A crucial element of the internet’s functioning lies within a small piece of code known as robots.txt, allowing website owners to control access to their online content by search engines like Google. This code has been instrumental in maintaining order on the web for decades, enabling websites to choose whether to permit or deny scraping of their content by tech giants. Most sites have opted to allow Google to scrape their content, given the significant traffic that the company drives. However, with the emergence of the AI wars, this longstanding agreement is facing disruption.
Unraveling the Bargain
The data scraped by search engines like Google has become the foundation for training powerful AI models, utilized by entities such as OpenAI, Google, Meta, and others. These AI models leverage the vast pool of online content to directly answer user queries, potentially diminishing the distribution of web traffic and challenging the established web bargain. In response to this paradigm shift, Google has introduced a new tool called Google-Extended, enabling websites to block the company from utilizing their content for training AI models.

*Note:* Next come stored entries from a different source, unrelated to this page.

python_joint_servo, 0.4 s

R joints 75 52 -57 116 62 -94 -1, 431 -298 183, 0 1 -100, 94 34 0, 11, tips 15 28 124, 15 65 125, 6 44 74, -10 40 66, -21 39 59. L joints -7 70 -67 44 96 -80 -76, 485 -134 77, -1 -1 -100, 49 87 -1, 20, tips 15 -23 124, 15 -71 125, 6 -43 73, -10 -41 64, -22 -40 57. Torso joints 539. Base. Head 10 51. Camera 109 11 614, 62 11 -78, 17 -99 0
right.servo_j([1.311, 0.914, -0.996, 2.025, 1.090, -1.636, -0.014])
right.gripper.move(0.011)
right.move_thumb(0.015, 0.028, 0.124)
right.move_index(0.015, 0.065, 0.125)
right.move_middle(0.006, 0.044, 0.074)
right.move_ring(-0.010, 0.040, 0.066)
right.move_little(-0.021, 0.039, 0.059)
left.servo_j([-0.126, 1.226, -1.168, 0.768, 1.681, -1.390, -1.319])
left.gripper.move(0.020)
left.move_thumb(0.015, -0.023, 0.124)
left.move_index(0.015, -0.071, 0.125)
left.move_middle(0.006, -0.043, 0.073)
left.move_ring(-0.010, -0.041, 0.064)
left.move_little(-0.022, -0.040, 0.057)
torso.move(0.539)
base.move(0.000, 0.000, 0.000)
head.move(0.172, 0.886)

Adoption of Google-Extended
Data provided by Originality.ai indicates that approximately 10% of the top 1,000 websites have implemented the Google-Extended snippet as of late March. Notable publications like The New York Times have embraced this tool, leveraging it to prevent Google and other entities from accessing their content for AI model training purposes. The move reflects the intensifying battles over AI copyright and the increasing reluctance of content creators to contribute to the training of AI models without explicit permission.
Comparison with Other Blockers
While Google-Extended has seen some adoption among prominent websites like CNN, BBC, Yelp, and Business Insider, its usage remains lower compared to other AI training data-blockers. OpenAI’s GPTBot, for instance, is deployed on approximately 32% of the top 1,000 websites. Similarly, CCBot by Common Crawl has garnered more widespread adoption. The discrepancy in adoption rates raises questions about the potential implications of blocking access to training data on AI-generated search results.
Implications for the Future
Jonathan Gillham, CEO of Originality.ai, highlights the risk associated with blocking access to training data, particularly concerning the potential exclusion of relevant content from AI-generated search results. As Google experiments with genAI search through its Search Generative Experience (SGE), the decisions surrounding the rollout and functionality of this new search paradigm will significantly influence the future landscape of the web in the era of AI.
In conclusion, the emergence of tools like Google-Extended underscores the evolving dynamics between content creators and tech giants in the AI era. As stakeholders navigate the complexities of AI model training and content access, the decisions made today will shape the future trajectory of the web and its interaction with artificial intelligence technologies.